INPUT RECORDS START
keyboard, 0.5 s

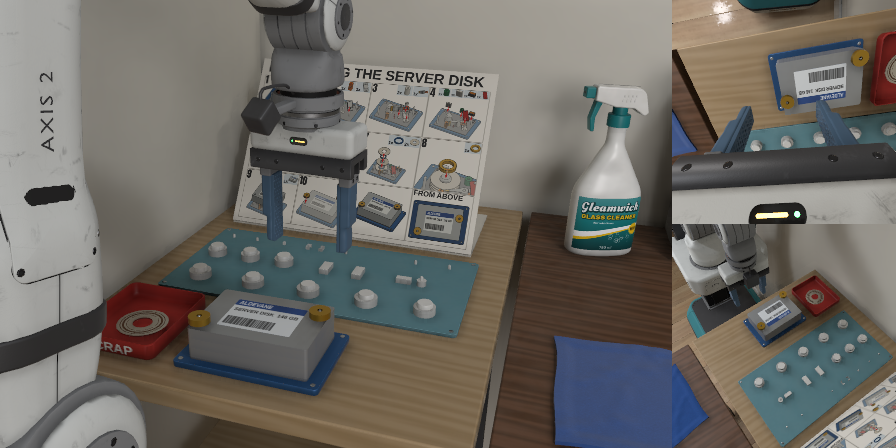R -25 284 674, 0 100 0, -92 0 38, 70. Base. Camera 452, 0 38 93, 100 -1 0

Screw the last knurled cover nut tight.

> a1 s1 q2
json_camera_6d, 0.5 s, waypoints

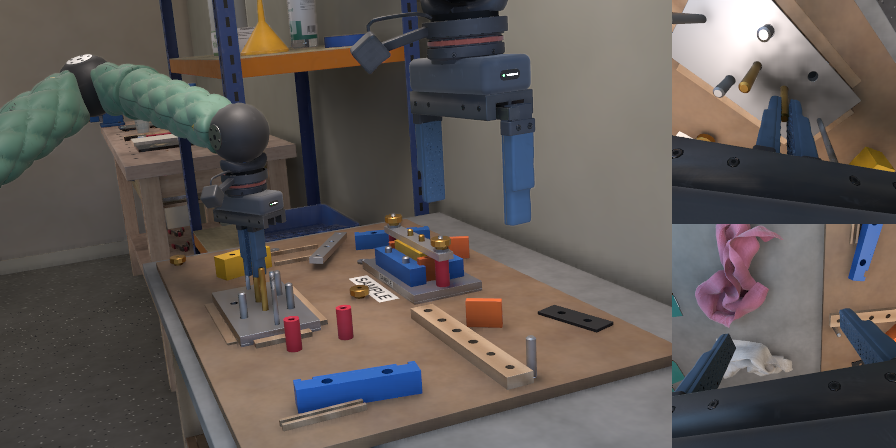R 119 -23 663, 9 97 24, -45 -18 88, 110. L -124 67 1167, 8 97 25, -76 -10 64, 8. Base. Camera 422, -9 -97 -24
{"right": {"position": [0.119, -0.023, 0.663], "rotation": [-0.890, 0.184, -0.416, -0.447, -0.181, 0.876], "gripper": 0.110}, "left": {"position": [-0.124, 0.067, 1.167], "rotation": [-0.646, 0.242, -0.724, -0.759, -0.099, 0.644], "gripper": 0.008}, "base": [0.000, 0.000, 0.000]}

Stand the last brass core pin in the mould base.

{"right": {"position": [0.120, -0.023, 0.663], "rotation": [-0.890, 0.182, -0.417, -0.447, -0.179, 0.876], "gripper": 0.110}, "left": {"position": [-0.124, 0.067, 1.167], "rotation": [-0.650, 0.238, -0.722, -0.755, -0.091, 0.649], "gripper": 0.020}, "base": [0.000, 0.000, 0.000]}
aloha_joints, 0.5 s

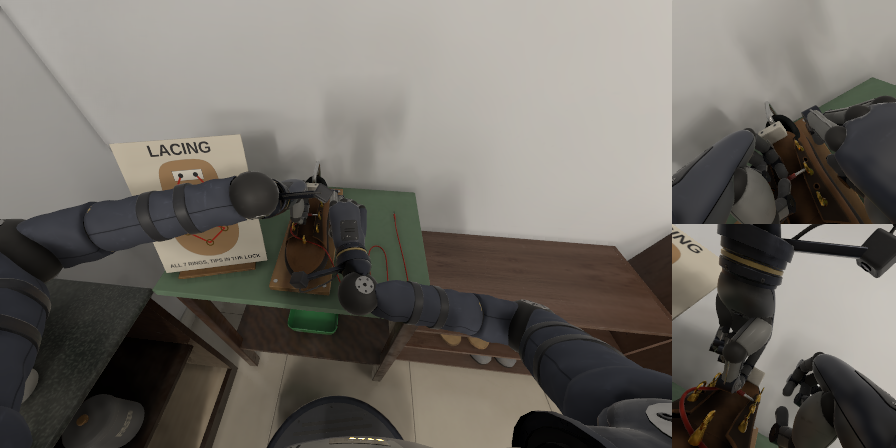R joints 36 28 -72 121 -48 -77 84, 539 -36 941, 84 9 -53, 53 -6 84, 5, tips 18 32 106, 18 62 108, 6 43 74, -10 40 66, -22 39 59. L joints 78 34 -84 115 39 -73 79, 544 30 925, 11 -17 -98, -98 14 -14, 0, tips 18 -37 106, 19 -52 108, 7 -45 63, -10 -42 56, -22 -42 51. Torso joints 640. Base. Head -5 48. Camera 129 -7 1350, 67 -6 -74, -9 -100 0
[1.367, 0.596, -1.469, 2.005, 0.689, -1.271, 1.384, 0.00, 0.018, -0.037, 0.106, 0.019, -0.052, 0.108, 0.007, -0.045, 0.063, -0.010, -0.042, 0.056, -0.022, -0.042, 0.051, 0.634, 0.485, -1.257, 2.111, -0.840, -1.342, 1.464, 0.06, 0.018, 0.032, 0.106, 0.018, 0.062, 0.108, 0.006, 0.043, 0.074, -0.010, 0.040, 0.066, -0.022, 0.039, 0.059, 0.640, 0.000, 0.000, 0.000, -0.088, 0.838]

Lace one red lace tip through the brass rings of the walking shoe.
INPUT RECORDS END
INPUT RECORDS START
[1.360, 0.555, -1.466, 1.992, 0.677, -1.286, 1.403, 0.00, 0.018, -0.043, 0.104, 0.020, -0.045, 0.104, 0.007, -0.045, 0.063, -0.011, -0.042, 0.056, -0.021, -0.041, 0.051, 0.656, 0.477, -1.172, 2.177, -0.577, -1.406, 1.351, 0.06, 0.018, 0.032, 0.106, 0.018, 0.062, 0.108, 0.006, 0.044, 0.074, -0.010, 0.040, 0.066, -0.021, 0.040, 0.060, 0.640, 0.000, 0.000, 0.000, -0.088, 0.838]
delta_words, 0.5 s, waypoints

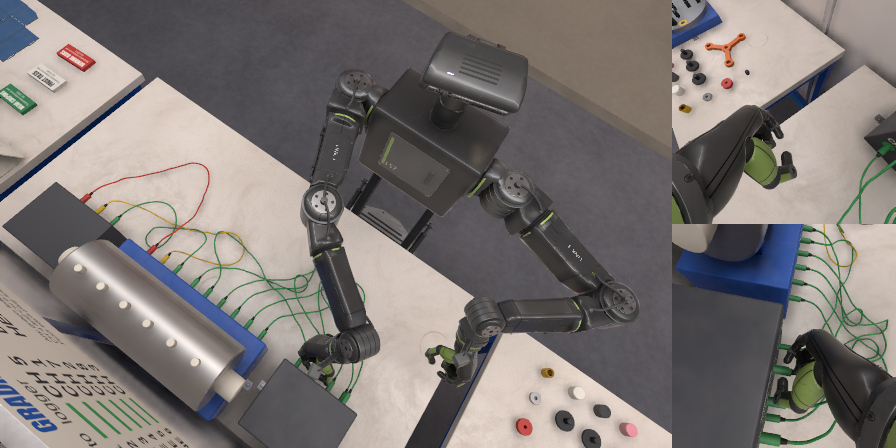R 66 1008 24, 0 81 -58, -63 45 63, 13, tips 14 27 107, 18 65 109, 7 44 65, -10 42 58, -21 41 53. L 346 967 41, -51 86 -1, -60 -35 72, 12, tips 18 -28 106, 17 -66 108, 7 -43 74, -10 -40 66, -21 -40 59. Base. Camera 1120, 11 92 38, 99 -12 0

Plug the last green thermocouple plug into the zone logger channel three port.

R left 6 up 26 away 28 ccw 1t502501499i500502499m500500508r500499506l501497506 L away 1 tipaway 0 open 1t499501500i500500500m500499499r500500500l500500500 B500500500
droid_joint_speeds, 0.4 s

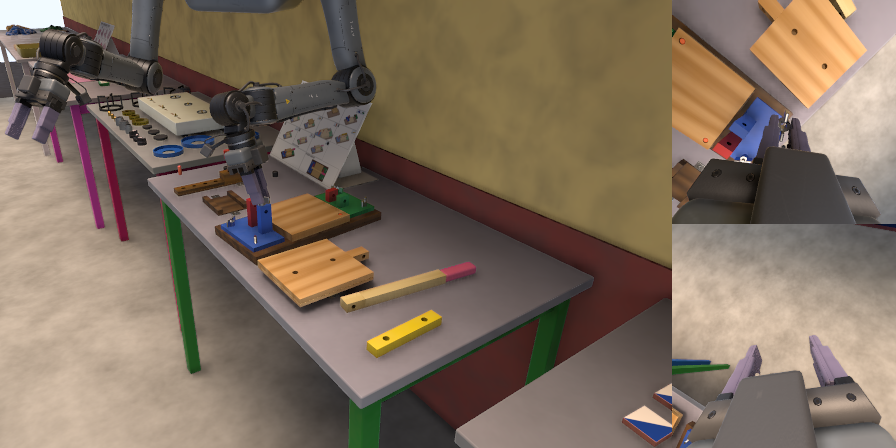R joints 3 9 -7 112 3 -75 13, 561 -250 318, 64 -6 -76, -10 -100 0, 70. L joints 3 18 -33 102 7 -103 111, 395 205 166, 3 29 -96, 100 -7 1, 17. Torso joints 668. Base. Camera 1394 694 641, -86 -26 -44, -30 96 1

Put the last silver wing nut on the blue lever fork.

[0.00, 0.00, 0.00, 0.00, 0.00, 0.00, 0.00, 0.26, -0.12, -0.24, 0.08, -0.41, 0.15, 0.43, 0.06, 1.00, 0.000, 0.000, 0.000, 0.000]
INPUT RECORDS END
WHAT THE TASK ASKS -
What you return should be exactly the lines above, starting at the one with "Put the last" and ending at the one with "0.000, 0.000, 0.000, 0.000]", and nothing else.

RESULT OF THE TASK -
Put the last silver wing nut on the blue lever fork.

[0.00, 0.00, 0.00, 0.00, 0.00, 0.00, 0.00, 0.26, -0.12, -0.24, 0.08, -0.41, 0.15, 0.43, 0.06, 1.00, 0.000, 0.000, 0.000, 0.000]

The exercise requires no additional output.